Publié le 28/05/2019

Chien couché dans la neige, Franz Marc (1911).

Städel Museum – ARTOTHEK

Si l’Allemagne s’est vraiment intéressée à l’art moderne à partir de 1900, elle s’est imposée avec l’expressionnisme, en particulier avec le groupe du Blaue Reiter (« Le cavalier Bleu »), fondé à Munich en 1911 par Kandinsky, Franz Marc et August Macke, qui fut dissout en 1914. Ils voulaient prôner l’avant-garde. Cette période expressionniste intense revit sur les cimaises du musée de l’Orangerie, avec les œuvres de Franz Marc, né à Munich en 1880, et d’August Macke qui naît en 1887 en Westphalie. Ils se rencontrent en 1910 et se lient d’une forte amitié. Tous les deux ont un destin tragique puisqu’ils sont tués à la guerre de 1914. Marc a étudié la philosophie et la théologie, Macke s’est formé à l’école des Beaux-Arts et l’école d’Arts appliqués à Düsseldorf.

Durant son premier voyage à Paris en 1903, Franz Marc s’intéresse à l’impressionnisme. Il revient dans la capitale en 1907 et découvre Gauguin et van Gogh. Il s’intéresse au fauvisme, dont il retient les audaces chromatiques. August Macke, quant à lui, découvre Cézanne. Dès l’entrée de l’exposition, l’intensité des couleurs fortes et lumineuses saisit le visiteur. Les artistes ont en commun l’amour de la nature, mais leurs thèmes diffèrent. Franz Marc peint les animaux souvent avec tendresse ; il apparaît lyrique et tourmenté parfois dans ses représentations de chevaux, de chiens ou de loups, qu’il peint avec dynamisme en aplats de couleurs pures, vives, nuancées dans un monde souvent paradisiaque.

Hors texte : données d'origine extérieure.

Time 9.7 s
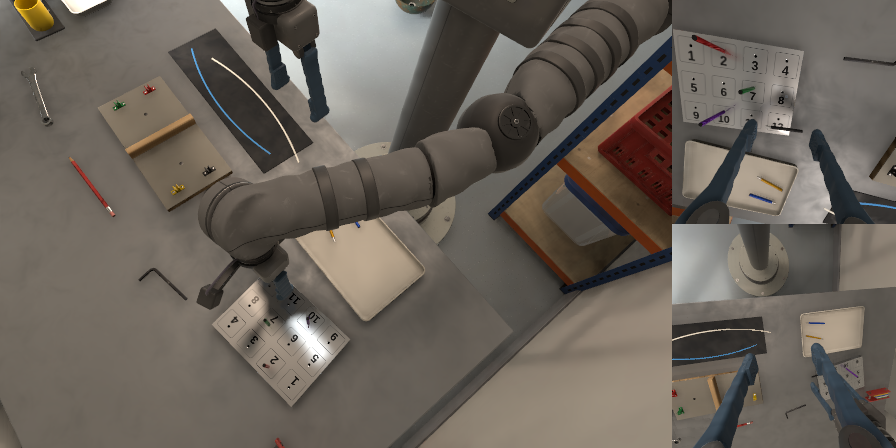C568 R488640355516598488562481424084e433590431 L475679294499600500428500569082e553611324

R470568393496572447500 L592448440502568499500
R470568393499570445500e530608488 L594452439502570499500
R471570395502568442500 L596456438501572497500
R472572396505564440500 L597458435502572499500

En une figuration parfois allusive, August Macke réalise jeunes femmes, parcs, et portraits vivants, tel celui de Franz Marc. De ses compositions réalisées en un chaleureux chromatisme, émane souvent un bonheur tranquille. Avant le Blaue Reiter, Franz Marc peint des fleurs en liberté aux tons pastel. Sa rencontre avec Kandinsky en 1911 est décisive ; sa peinture prend un tournant radical, il confère aux animaux des couleurs arbitraires sans toutefois les dénaturer. Les artistes désirent une nouvelle orientation : « Nous cherchons aujourd’hui derrière le voile des apparences la nature des choses cachées qui nous semblent plus importantes que les découvertes impressionnistes ». Une profession de foi et une croyance en leur démarche. Franz Marc exploite les teintes complémentaires, la simplification de la forme, en des toiles rythmées où les plans se côtoient. Une légère influence cubiste se lit dans certaines œuvres. Parfois, il peut employer de douces harmonies ocrées : Chien courant dans la neige. Puis, il passe à des tonalités violentes : Le Moulin ensorcelé, où apparaît une certaine géométrie : maisons, roue et une gerbe d’eau puissante à l’image d’une cascade. On lit ici l’influence de Delaunay, rencontré à Paris avec August Macke en 1912 ; c’est encore le dynamisme et la gestualité de La Cascade. Malgré la simplification des volumes et les couleurs arbitraires, les chevaux sont habités de dynamisme.

August Macke possède les mêmes admirations pour Delaunay et partage l’idée du pouvoir expressif de la couleur ; il organise ses toiles en des vibrations colorées. Il sait aussi être rigoureux et coloriste, en témoigne L’Église Sainte-Marie de Bonn, avec à ses côtés Promenade dans un parc du Douanier Rousseau, une analogie entre ces œuvres par la géométrie. L’avant-garde européenne exerce une influence sur les deux artistes : Couple dans la forêt, où August Macke révèle sa proximité avec le cubisme, et Franz Marc s’inspire de Delaunay, insérant des formes géométriques dans ses œuvres. À partir de 1913, ils démontrent un intérêt pour l’abstraction : ce sont Les Carreaux qu’August Macke peint en une joyeuse harmonie et dans un bel équilibre, Franz Marc dans Paysage avec une maison et deux vaches, peint au milieu de droites et d’obliques de cercles, de droites et d’obliques. Dans Paysage avec vaches, voilier et figures haut en couleur, August Macke mêle figuration et abstraction. Son voyage en Tunisie avec Klee en 1914 lui révèle la lumière et il réalise des compositions libres, sereines à la discrète géométrie. Franz Marc peint Les Loups ; les animaux représentent ici la cruauté des hommes. Son œuvre témoigne d’une ferveur panthéiste ; il privilégie le rapport homme/nature.